To your last question, it’s different because Wahlberg was flashing what was supposed to be his own character’s legendary penis. You didn’t see anybody actually going down on it, though, and certainly not another guy. You didn’t even see it erect. The gist of the difference is that Wahlberg’s film’s central theme was “Hey, I got the biggest cock in town so I’m going into porn”—cheaply titillating on the face of it yet by design a let-down when compared to its most obvious competition, which was real porn—considering that his film only shows you a second here and a second there of what is the main character/theme of the film. The let-down isn’t that it’s prosthetic, it’s that it’s all talk and virtually no show for the whole point of the story, the character, and the film.

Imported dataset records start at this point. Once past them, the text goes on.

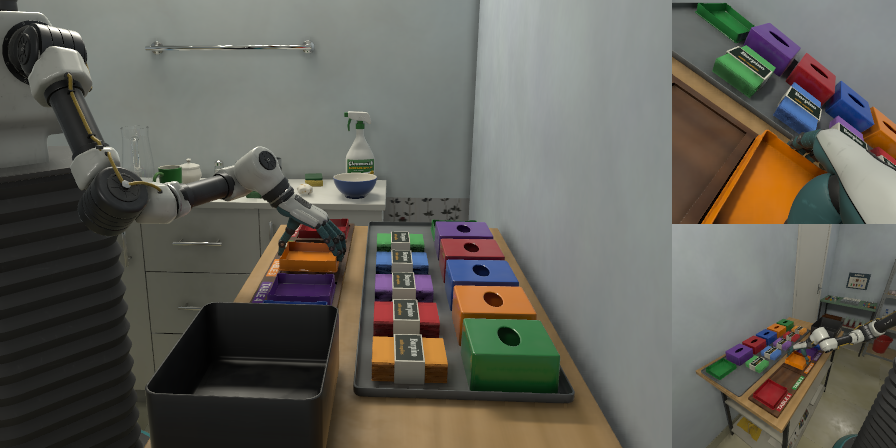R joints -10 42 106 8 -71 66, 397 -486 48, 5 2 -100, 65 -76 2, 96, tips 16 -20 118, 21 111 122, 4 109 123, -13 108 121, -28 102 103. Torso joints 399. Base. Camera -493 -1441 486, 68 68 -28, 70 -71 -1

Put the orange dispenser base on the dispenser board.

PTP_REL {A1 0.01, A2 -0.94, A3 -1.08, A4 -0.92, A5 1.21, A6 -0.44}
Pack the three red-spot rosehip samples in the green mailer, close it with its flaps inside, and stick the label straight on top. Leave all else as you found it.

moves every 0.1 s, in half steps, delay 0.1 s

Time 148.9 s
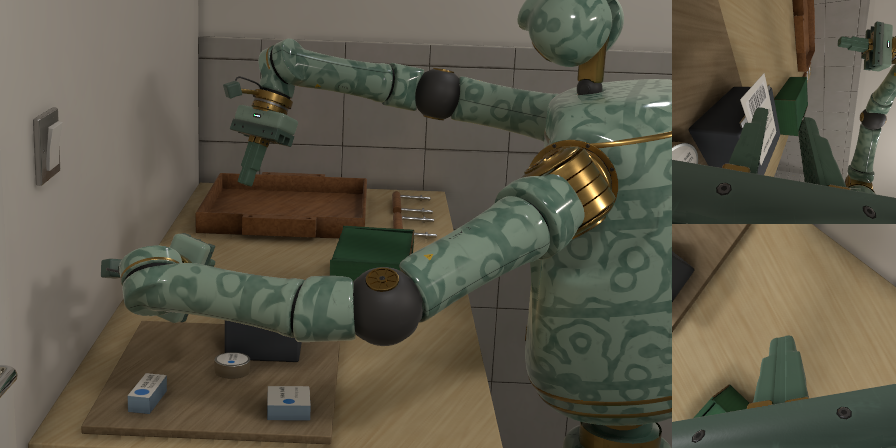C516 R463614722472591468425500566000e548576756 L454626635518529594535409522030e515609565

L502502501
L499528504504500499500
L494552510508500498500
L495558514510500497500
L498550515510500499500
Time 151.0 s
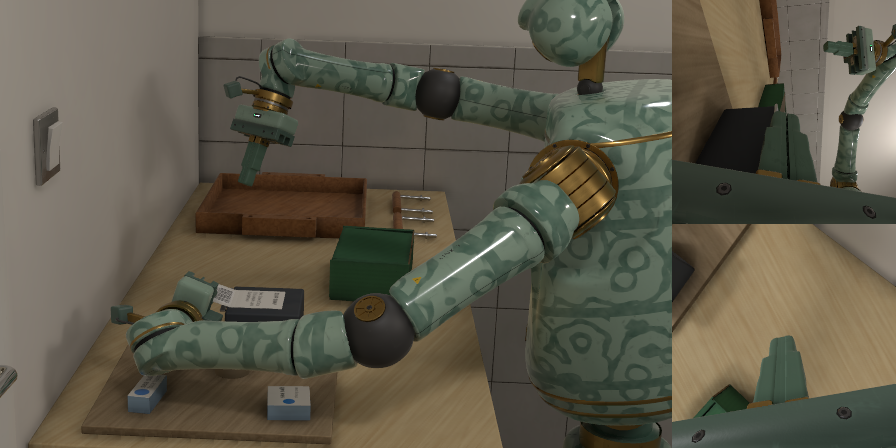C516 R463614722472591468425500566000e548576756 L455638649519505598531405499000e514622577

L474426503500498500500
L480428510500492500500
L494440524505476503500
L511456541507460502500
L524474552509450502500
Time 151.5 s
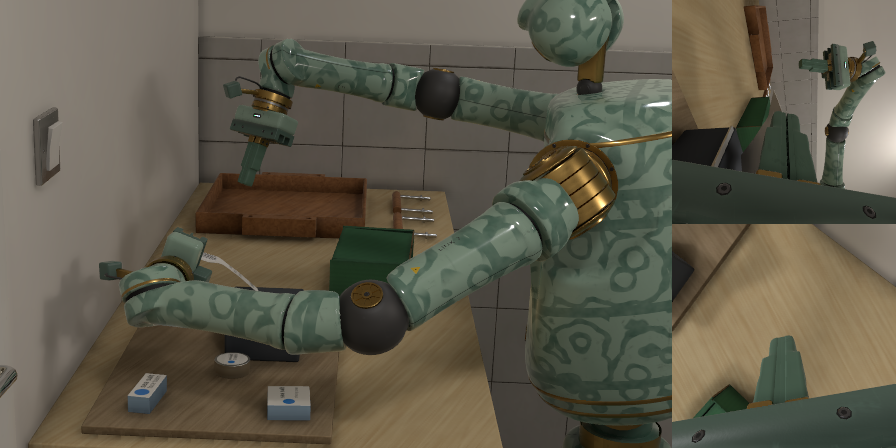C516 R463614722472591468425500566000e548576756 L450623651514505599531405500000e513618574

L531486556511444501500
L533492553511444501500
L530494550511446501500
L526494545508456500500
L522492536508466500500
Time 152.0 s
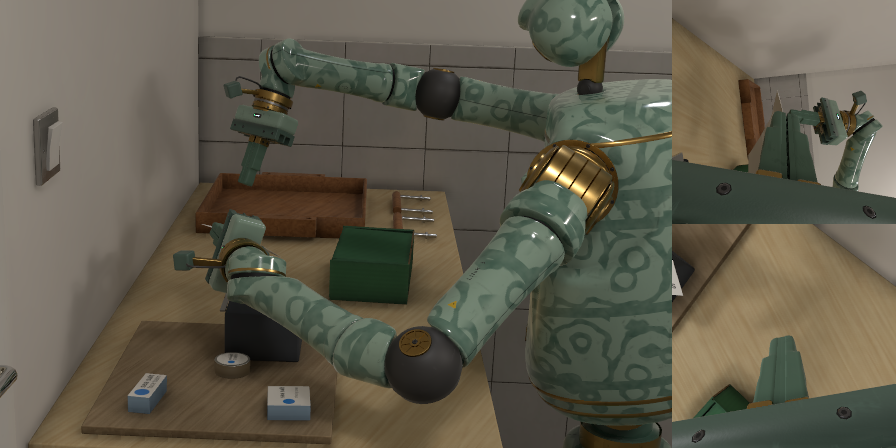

And we had already seen name actors (though a precious few, mostly only once or twice, and generally only fairly early in their stardom) flashing their actual flaccid penis on film.
By contrast, Franco’s film’s central theme is a tortured, short-lived poet who not incidentally had a notorious sex life; it’s showing you a graphic bit of that sex life for the stark reality of it because merely hearing about it was shocking back then, and now it takes showing the image to be shocking. The shot is not just about him flashing his dick, it’s about him going down on another guy’s cock. Unlike Wahlberg’s lame cop-out—the cop-out not being that he didn’t use his real penis but we didn’t see the prosthesis at length, in both senses of the word, seeing as how it was all anybody in the film was talking about and the central point of his work as a porn star—Franco’s blowjob is an insight into his character and a movie first, yet not the central theme of the film nor of his character’s work. And yet we have never seen a name actor, and certainly not one famous for a decade, with an Oscar nod or two under his belt, nodding over what’s under another actor’s belt, which we actually see, prosthetic or not.
It’s your right to have and to state any opinion you want, but I’m just letting you know it shows your willful ignorance and bias against Franco—and even, working against your apparent motivation, seems to argue against pushing the envelope of the depiction of sexuality in non-porn film, by labeling it “a media stunt to generate attention” rather than a giant leap in your direction beyond any other mainstream American male actor—and you come off as oblivious, fringy, counterintuitive, and out of touch, rather than what you’re apparently going for which is jaded and worldly and impatient for the chance to go to the mall and see famous actors actually sucking their co-stars’ erections. Franco took a huge leap. It’s not as far as you’d like, but denying it’s a huge leap, or uniquely a let down on the grounds that it’s artifice rather than actual sex, is ridiculous and completely out of touch with the point of movies, which are about acting, controlled technical tricks, and special effects to set a mood and paint a picture and tell a story, to give the sense of reality and affect an audience with that artifice, rather than actually presenting 100% real people doing 100% real things for the novelty of it in the hopes of the peculiar satisfaction of oppugnant perpetually blase disparagers like yourself.